To może być dobra wiadomość dla pasażerów samolotów, którzy mają ochotę zabrać ze sobą na pokład swój ulubiony napój lub kosmetyki. Niemieccy naukowcy wymyślili sposób, jak sprawdzić, czy w butelce nie ma środków wybuchowych.
Do wykonania testu wystarczą dwie dziesiąte sekundy. Sprawia to, że może być on praktycznie wykorzystany przy kontroli bagażu na lotnisku. Badacze z Forschungszentrum w Jülich naświetlali próbkę promieniowaniem elektromagnetycznym o szerokim zakresie częstotliwości. Dobranie odpowiedniego detektora umożliwiło szybką identyfikację sygnału pochodzącego od różnych rodzajów cieczy.
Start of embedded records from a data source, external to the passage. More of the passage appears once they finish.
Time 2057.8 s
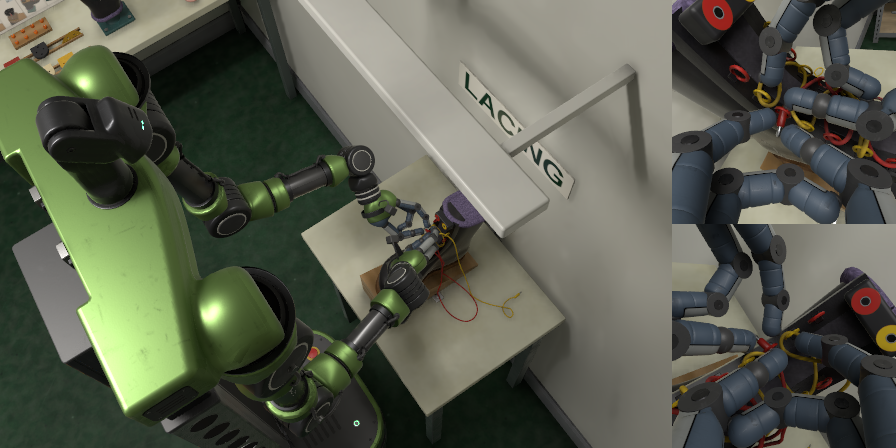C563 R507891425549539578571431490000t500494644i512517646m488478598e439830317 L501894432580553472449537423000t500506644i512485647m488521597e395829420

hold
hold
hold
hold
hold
Można teraz zbudować bazę danych o niebezpiecznych substancjach i mieszaninach, których wniesienie na pokład byłoby groźne. To oznacza, że w przyszłości maszyna do skanowania płynów mogłaby zgłaszać podejrzane butelki, podobnie jak obecne wykrywacze metalu. Oby te metodę wprowadzono w życie jak najprędzej, pasażerom samolotów oszczędzono by przynajmniej jednego powodu do zdenerwowania.